A análise recente da Symantec confirma que LS-DYNA e AUTODYN foram de fato alvos do *fast16*. O malware foi projetado especificamente para interferir em simulações de detonações de alto explosivo, com o objetivo de sabotar a pesquisa de armas nucleares.
"Ambos são aplicativos de software usados para simular problemas do mundo real, como a segurança em colisões de veículos, modelagem de materiais e simulação de explosivos", declararam Symantec e Carbon Black. "Os hooks que o fast16 insere no programa de simulação consistem em três estratégias de ataque. A adulteração só é ativada durante execuções de explosão e detonação em escala total."
### Segmentação Sofisticada
As 101 regras de hook são ainda mais categorizadas em 9-10 grupos de hook, cada um visando diferentes compilações do LS-DYNA ou AUTODYN. Isso sugere que os desenvolvedores do malware acompanhavam as atualizações de software e adicionavam suporte para diferentes versões ao longo do tempo, indicando uma operação metódica e sustentada.
"Se os grupos de regras de hook foram adicionados sequencialmente conforme necessário, vemos um grupo de hook adicionado para uma versão anterior do software após uma versão mais recente", explicaram os pesquisadores.

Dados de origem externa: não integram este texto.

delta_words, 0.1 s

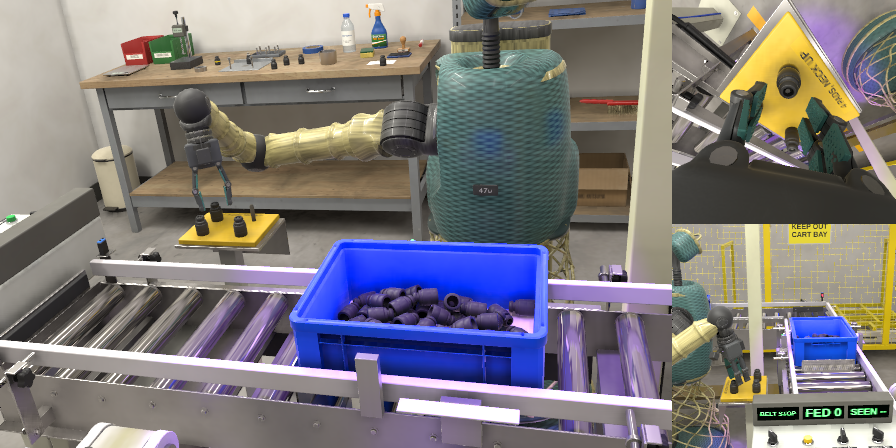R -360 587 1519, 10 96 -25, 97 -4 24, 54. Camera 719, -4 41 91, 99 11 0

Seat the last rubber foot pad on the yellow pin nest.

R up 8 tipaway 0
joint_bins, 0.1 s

"Pode-se imaginar que o usuário da simulação reverteu para uma versão mais antiga ao se deparar com a anomalia, antes que essa versão também fosse alvo. Em segundo lugar, os grupos de hook representam até 10 versões diferentes de software de simulação, o que significa que o usuário da simulação atualiza as versões com frequência semi-regular."
### Evasão e Propagação
O *Fast16* foi projetado para evitar infectar computadores com produtos de segurança específicos instalados. Ele também se espalha automaticamente para outros endpoints na mesma rede, garantindo que qualquer máquina executando as simulações gere as mesmas saídas adulteradas.
Essas descobertas destacam que a sabotagem industrial estratégica usando malware ocorreu já há 20 anos, precedendo o uso do Stuxnet para danificar centrífugas de enriquecimento de urânio na planta nuclear de Natanz, no Irã, por meio de código malicioso injetado em controladores lógicos programáveis da **Siemens**.
Falando com a jornalista de cibersegurança **Kim Zetter**, **Vikram Thakur**, diretor técnico da Symantec, comentou que a expertise necessária para projetar tal malware em 2005 era "impressionante". Permanece desconhecido se uma versão moderna do *fast16* existe em circulação.
"Esse grau de conhecimento de domínio, como entender quais formas de EOS [Equation of State] importam, quais convenções de chamada são produzidas por quais compiladores e quais classes de simulação acionarão ou não o portão, é incomum em qualquer era e era muito incomum em 2005", disseram Symantec e Carbon Black.
"O framework pertence à mesma linhagem conceitual do Stuxnet, na qual o malware foi adaptado não apenas para o produto de um fornecedor, mas para um processo físico específico sendo simulado ou controlado por esse produto."